Modulation of Translation Efficiency in S. cerevisiae by Codon Pairs and mRNA Structure

Thesis (Ph.D.)--University of Washington, 2016-06

Synonymous codon choice modulates translation, but the properties of codons or codon combinations that result in impaired translation are not understood. We scored expression of 35,811 three-codon insertions in GFP in Saccharomyces cerevisiae and evaluated these variants for codon usage and RNA structure effects on GFP fluorescence levels. We have established that codon pairs affect translation elongation and efficiency in yeast in a manner distinct from the effects of individual codon tRNA abundance. Also, similar to previous studies in bacteria, we have found that the base-pairing status of nucleotides near the translation start site is likely to impair translation initiation. Both inhibitory codon pairs and 5’ mRNA structure can impose substantial limitations on translation efficiency through synonymous variation. For 17 inhibitory codon pairs, we show that it is the pair, rather than the dipeptide, the 6-base sequence, or the two individual codons, that is responsible for inhibition. Variants from the GFP insertion library that had an inhibitory pair had significantly lower expression than variants in which: the 6 base sequences were out of frame; the two codons were present but separated; or one of the codons of the pair was instead an optimal codon. We find that the inhibitory pairs act in translation, based on both suppression of inhibition by over expressed tRNA (11/12 tested) and the reduction in translation speeds relative to synonymous dipeptide sequences, as observed from ribosome occupancies along yeast transcripts. Furthermore, for 12 of the 17 pairs, preserving the order of codons in the pair was required for strong inhibitory effects.
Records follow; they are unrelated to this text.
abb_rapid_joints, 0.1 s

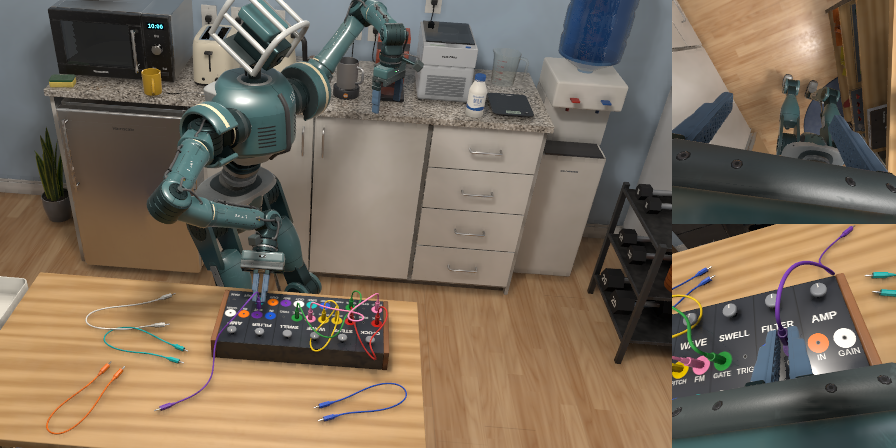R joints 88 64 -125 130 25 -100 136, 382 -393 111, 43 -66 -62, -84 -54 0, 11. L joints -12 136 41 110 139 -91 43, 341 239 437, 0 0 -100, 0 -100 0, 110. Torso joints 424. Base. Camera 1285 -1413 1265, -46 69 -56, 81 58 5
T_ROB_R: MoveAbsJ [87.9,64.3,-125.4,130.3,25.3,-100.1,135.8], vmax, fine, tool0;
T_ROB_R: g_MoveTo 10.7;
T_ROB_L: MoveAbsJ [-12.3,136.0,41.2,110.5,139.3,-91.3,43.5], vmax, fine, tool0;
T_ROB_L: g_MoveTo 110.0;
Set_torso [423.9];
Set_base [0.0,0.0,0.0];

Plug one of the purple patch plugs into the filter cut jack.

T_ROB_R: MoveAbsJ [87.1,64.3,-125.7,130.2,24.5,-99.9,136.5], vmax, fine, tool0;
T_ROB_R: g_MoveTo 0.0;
Thus the position of inhibitory pairs within the ribosome is likely a key factor in translation efficiency. Moreover, the identity of codons in inhibitory pairs is inconsistent with an inhibition mechanism governed primarily by limited tRNA supply. Rather, our data implicates wobble decoding and interactions between adjacent sites in the ribosome. The high-throughput experimental analysis described here has resulted in the direct and extensive identification of multiple inhibitory codon pairs, a quantitative analysis of their relative effects on translation in vivo, and tests of their activity as modulators of translation.